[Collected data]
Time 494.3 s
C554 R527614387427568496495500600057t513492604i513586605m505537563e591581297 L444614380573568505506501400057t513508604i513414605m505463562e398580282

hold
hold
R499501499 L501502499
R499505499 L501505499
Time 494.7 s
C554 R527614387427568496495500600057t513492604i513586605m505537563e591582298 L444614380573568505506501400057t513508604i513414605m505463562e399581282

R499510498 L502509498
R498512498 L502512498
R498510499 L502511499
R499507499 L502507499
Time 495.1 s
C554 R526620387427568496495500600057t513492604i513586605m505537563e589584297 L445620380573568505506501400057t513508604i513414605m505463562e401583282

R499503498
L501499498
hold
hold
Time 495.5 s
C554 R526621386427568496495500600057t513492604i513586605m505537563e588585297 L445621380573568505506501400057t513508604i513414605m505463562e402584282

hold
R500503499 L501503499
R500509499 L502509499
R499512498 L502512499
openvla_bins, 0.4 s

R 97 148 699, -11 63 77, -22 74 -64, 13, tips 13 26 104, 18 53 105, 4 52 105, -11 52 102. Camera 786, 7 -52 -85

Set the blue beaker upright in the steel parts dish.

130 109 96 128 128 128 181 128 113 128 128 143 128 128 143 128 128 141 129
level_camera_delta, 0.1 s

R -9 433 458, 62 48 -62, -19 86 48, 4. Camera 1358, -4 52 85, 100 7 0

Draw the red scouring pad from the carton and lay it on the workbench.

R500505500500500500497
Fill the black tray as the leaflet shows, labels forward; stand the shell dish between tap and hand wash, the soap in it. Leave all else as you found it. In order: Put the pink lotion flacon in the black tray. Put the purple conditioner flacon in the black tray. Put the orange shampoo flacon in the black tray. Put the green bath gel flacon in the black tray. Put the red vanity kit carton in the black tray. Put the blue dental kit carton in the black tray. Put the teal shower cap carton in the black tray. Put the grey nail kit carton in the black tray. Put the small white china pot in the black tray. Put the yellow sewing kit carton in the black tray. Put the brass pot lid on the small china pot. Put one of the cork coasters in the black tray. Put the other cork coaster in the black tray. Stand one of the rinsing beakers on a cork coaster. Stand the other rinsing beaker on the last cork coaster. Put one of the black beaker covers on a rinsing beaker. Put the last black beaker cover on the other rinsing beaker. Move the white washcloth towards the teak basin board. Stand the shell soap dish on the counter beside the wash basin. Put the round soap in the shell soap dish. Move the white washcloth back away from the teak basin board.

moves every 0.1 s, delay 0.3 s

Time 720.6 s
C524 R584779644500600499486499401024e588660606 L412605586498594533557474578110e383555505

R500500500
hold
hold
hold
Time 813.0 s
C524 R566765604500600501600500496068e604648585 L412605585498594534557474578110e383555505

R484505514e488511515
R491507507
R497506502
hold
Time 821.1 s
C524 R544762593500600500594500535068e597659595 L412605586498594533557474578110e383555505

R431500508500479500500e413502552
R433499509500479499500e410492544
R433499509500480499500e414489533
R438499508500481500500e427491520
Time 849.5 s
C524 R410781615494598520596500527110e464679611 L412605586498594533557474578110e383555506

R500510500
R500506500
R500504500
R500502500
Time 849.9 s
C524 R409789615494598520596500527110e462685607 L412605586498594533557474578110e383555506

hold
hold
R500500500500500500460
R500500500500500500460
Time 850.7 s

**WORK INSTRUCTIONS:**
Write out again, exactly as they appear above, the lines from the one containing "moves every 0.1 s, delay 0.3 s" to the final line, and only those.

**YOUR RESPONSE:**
moves every 0.1 s, delay 0.3 s

Time 720.6 s
C524 R584779644500600499486499401024e588660606 L412605586498594533557474578110e383555505

R500500500
hold
hold
hold
Time 813.0 s
C524 R566765604500600501600500496068e604648585 L412605585498594534557474578110e383555505

R484505514e488511515
R491507507
R497506502
hold
Time 821.1 s
C524 R544762593500600500594500535068e597659595 L412605586498594533557474578110e383555505

R431500508500479500500e413502552
R433499509500479499500e410492544
R433499509500480499500e414489533
R438499508500481500500e427491520
Time 849.5 s
C524 R410781615494598520596500527110e464679611 L412605586498594533557474578110e383555506

R500510500
R500506500
R500504500
R500502500
Time 849.9 s
C524 R409789615494598520596500527110e462685607 L412605586498594533557474578110e383555506

hold
hold
R500500500500500500460
R500500500500500500460
Time 850.7 s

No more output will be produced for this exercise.